Auch dann, wenn sie anders denken.
Anhang: Antisemitismus ist kein „antijüdischer Rassismus“
In der linken Szene wird oft von „antijüdischem Rassismus“ gesprochen. Damit soll ausgedrückt werden, dass Judenhass eine Form von Rassismus sei – analog zu anderen Diskriminierungsformen. Doch das greift zu kurz.
Antisemitismus ist mehr als Hass auf Menschen, weil sie Juden sind.
Er funktioniert oft auch dort, wo gar keine Juden anwesend sind.
Antisemitismus ist ein Weltbild: Er projiziert auf „die Juden“ (real oder eingebildet) eine übermächtige, geheime, manipulative Kraft – verantwortlich für Krieg, Kapitalismus, Kommunismus, Pandemie, Finanzkrisen oder Medienmacht.

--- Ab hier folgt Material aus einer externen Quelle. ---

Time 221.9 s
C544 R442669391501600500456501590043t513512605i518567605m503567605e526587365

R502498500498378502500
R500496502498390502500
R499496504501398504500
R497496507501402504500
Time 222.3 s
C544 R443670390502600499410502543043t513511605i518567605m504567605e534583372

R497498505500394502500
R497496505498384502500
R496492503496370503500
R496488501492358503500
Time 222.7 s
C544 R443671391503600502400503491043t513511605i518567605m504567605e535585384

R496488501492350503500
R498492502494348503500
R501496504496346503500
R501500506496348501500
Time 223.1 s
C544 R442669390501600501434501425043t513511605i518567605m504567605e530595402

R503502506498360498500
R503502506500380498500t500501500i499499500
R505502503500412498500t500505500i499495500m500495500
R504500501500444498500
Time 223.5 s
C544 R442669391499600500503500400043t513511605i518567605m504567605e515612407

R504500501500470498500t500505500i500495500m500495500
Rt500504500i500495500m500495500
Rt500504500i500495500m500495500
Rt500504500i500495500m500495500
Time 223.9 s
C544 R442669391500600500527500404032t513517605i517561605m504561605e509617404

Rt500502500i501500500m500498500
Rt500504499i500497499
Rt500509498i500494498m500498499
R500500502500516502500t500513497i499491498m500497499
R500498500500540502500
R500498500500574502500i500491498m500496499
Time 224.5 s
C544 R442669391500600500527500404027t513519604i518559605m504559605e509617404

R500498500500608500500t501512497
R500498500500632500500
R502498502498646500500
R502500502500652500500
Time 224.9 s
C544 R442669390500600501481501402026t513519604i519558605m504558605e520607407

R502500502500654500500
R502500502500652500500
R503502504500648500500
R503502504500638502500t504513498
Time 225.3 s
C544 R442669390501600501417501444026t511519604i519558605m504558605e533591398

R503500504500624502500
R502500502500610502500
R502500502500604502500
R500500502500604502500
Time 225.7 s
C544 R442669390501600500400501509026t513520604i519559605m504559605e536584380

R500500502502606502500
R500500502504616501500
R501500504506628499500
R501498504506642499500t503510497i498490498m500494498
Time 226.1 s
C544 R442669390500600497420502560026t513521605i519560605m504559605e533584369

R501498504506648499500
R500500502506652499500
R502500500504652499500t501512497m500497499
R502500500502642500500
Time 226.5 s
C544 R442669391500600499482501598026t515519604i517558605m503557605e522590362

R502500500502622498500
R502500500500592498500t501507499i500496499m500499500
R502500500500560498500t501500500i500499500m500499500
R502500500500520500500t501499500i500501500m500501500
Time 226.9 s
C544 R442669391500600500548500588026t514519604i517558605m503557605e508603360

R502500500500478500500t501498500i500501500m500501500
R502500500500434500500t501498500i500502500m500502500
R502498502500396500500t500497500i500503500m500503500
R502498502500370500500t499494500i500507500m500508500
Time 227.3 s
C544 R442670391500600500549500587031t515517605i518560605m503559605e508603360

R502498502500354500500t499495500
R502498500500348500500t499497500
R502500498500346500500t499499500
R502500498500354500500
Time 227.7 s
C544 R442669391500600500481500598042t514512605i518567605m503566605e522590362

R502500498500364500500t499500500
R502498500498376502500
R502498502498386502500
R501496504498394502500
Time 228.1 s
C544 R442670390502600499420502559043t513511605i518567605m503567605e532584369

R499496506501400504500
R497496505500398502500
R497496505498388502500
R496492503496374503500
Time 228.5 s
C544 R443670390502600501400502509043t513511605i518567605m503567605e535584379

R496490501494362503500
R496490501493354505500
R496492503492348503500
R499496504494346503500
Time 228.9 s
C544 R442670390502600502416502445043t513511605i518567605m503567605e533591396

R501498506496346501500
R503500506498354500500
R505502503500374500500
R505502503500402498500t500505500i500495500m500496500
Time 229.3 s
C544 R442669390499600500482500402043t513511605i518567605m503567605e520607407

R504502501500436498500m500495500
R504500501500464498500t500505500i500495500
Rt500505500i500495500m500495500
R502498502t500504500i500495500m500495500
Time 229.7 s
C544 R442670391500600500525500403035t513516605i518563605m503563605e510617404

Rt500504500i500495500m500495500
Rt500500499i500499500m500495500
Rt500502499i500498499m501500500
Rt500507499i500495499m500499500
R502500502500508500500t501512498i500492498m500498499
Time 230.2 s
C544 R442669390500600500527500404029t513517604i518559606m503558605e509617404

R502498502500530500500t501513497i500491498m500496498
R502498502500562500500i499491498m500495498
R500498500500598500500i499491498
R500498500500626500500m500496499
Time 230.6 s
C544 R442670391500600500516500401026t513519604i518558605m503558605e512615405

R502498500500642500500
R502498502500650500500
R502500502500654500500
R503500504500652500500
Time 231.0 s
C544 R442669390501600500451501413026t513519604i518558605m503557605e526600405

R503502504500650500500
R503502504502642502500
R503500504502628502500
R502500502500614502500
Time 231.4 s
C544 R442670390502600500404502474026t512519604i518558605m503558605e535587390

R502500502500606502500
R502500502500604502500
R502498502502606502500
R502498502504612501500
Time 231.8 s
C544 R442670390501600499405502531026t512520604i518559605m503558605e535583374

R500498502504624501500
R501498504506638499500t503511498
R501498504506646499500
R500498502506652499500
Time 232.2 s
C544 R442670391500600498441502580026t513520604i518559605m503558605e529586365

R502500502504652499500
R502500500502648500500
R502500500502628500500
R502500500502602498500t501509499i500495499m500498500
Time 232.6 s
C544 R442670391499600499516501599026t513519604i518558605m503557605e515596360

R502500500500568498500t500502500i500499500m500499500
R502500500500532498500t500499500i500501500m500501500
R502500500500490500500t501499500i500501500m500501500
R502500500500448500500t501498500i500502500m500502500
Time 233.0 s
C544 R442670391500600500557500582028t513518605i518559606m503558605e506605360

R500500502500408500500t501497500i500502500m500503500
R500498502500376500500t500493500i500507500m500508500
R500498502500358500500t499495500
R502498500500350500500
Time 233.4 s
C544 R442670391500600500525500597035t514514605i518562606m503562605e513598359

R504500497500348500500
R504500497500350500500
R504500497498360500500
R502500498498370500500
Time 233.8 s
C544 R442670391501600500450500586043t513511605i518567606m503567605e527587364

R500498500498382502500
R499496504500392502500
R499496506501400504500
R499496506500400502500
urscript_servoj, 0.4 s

Juden werden dabei nicht als minderwertig, sondern als gefährlich, allmächtig, bedrohlich konstruiert.
Antisemitismus ist keine bloße Feindlichkeit gegen eine ethnische Gruppe. Er ist ein Verschwörungsmythos, der immer wieder angepasst wird – ob von christlichen, rechten, linken oder islamistischen Kreisen.
Darum reicht es nicht, Antisemitismus als „Rassismus gegen Juden“ zu verharmlosen. Und darum ist Antizionismus, wenn er Israel als „Weltübel“ dämonisiert, oft eine neue Form dieses alten Musters.
Antisemitismus braucht keine jüdischen Menschen vor Ort, um wirksam zu sein. Es reicht, dass es „die Juden“ als Projektionsfläche gibt.